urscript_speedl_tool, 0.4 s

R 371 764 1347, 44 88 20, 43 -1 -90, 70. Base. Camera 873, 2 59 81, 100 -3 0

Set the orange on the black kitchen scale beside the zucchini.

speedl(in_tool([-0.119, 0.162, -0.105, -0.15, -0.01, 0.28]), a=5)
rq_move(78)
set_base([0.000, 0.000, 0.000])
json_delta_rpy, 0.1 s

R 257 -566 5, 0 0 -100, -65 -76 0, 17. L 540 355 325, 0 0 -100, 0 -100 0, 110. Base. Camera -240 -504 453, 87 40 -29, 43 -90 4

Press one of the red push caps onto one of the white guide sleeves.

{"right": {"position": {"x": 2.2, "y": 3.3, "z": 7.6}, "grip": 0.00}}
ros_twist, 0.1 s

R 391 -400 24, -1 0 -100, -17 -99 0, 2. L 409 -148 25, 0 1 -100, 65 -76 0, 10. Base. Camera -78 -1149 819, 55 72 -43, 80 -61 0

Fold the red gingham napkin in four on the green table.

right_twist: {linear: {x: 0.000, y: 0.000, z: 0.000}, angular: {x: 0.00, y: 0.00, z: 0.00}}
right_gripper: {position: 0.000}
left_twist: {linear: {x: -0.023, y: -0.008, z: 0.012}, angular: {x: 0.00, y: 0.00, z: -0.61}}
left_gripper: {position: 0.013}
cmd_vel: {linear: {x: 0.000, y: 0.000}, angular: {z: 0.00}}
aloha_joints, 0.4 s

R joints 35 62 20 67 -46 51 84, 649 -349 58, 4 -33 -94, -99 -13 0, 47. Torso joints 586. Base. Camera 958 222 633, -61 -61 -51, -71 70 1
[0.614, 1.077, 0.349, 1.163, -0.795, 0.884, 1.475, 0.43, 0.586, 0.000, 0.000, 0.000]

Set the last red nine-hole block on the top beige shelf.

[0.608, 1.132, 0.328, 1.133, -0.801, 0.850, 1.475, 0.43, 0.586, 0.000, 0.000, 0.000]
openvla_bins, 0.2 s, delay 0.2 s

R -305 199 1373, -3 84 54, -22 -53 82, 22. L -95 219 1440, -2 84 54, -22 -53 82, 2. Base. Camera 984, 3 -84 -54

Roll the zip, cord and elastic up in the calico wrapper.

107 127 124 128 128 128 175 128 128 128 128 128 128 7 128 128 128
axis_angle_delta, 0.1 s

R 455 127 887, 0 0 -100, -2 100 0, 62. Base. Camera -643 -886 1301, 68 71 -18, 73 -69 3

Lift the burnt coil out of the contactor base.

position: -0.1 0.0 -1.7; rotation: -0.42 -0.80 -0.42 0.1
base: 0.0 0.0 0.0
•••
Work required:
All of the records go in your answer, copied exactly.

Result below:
urscript_speedl_tool, 0.4 s

R 371 764 1347, 44 88 20, 43 -1 -90, 70. Base. Camera 873, 2 59 81, 100 -3 0

Set the orange on the black kitchen scale beside the zucchini.

speedl(in_tool([-0.119, 0.162, -0.105, -0.15, -0.01, 0.28]), a=5)
rq_move(78)
set_base([0.000, 0.000, 0.000])
json_delta_rpy, 0.1 s

R 257 -566 5, 0 0 -100, -65 -76 0, 17. L 540 355 325, 0 0 -100, 0 -100 0, 110. Base. Camera -240 -504 453, 87 40 -29, 43 -90 4

Press one of the red push caps onto one of the white guide sleeves.

{"right": {"position": {"x": 2.2, "y": 3.3, "z": 7.6}, "grip": 0.00}}
ros_twist, 0.1 s

R 391 -400 24, -1 0 -100, -17 -99 0, 2. L 409 -148 25, 0 1 -100, 65 -76 0, 10. Base. Camera -78 -1149 819, 55 72 -43, 80 -61 0

Fold the red gingham napkin in four on the green table.

right_twist: {linear: {x: 0.000, y: 0.000, z: 0.000}, angular: {x: 0.00, y: 0.00, z: 0.00}}
right_gripper: {position: 0.000}
left_twist: {linear: {x: -0.023, y: -0.008, z: 0.012}, angular: {x: 0.00, y: 0.00, z: -0.61}}
left_gripper: {position: 0.013}
cmd_vel: {linear: {x: 0.000, y: 0.000}, angular: {z: 0.00}}
aloha_joints, 0.4 s

R joints 35 62 20 67 -46 51 84, 649 -349 58, 4 -33 -94, -99 -13 0, 47. Torso joints 586. Base. Camera 958 222 633, -61 -61 -51, -71 70 1
[0.614, 1.077, 0.349, 1.163, -0.795, 0.884, 1.475, 0.43, 0.586, 0.000, 0.000, 0.000]

Set the last red nine-hole block on the top beige shelf.

[0.608, 1.132, 0.328, 1.133, -0.801, 0.850, 1.475, 0.43, 0.586, 0.000, 0.000, 0.000]
openvla_bins, 0.2 s, delay 0.2 s

R -305 199 1373, -3 84 54, -22 -53 82, 22. L -95 219 1440, -2 84 54, -22 -53 82, 2. Base. Camera 984, 3 -84 -54

Roll the zip, cord and elastic up in the calico wrapper.

107 127 124 128 128 128 175 128 128 128 128 128 128 7 128 128 128
axis_angle_delta, 0.1 s

R 455 127 887, 0 0 -100, -2 100 0, 62. Base. Camera -643 -886 1301, 68 71 -18, 73 -69 3

Lift the burnt coil out of the contactor base.

position: -0.1 0.0 -1.7; rotation: -0.42 -0.80 -0.42 0.1
base: 0.0 0.0 0.0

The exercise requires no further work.